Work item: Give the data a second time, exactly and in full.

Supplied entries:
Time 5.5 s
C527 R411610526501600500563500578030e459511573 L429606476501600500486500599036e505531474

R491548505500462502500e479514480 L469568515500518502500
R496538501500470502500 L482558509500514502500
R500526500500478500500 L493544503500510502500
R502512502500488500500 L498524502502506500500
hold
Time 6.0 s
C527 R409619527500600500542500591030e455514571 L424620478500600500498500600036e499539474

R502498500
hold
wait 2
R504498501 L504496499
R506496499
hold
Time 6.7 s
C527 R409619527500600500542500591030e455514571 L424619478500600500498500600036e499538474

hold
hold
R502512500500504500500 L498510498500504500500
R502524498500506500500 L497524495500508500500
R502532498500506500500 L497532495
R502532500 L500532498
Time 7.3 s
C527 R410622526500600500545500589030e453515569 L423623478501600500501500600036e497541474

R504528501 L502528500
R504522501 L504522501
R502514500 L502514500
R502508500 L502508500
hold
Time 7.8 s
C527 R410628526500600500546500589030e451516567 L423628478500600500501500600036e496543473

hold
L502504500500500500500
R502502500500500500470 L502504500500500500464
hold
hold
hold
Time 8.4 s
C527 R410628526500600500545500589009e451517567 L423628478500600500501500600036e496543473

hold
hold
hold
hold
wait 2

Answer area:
Time 5.5 s
C527 R411610526501600500563500578030e459511573 L429606476501600500486500599036e505531474

R491548505500462502500e479514480 L469568515500518502500
R496538501500470502500 L482558509500514502500
R500526500500478500500 L493544503500510502500
R502512502500488500500 L498524502502506500500
hold
Time 6.0 s
C527 R409619527500600500542500591030e455514571 L424620478500600500498500600036e499539474

R502498500
hold
wait 2
R504498501 L504496499
R506496499
hold
Time 6.7 s
C527 R409619527500600500542500591030e455514571 L424619478500600500498500600036e499538474

hold
hold
R502512500500504500500 L498510498500504500500
R502524498500506500500 L497524495500508500500
R502532498500506500500 L497532495
R502532500 L500532498
Time 7.3 s
C527 R410622526500600500545500589030e453515569 L423623478501600500501500600036e497541474

R504528501 L502528500
R504522501 L504522501
R502514500 L502514500
R502508500 L502508500
hold
Time 7.8 s
C527 R410628526500600500546500589030e451516567 L423628478500600500501500600036e496543473

hold
L502504500500500500500
R502502500500500500470 L502504500500500500464
hold
hold
hold
Time 8.4 s
C527 R410628526500600500545500589009e451517567 L423628478500600500501500600036e496543473

hold
hold
hold
hold
wait 2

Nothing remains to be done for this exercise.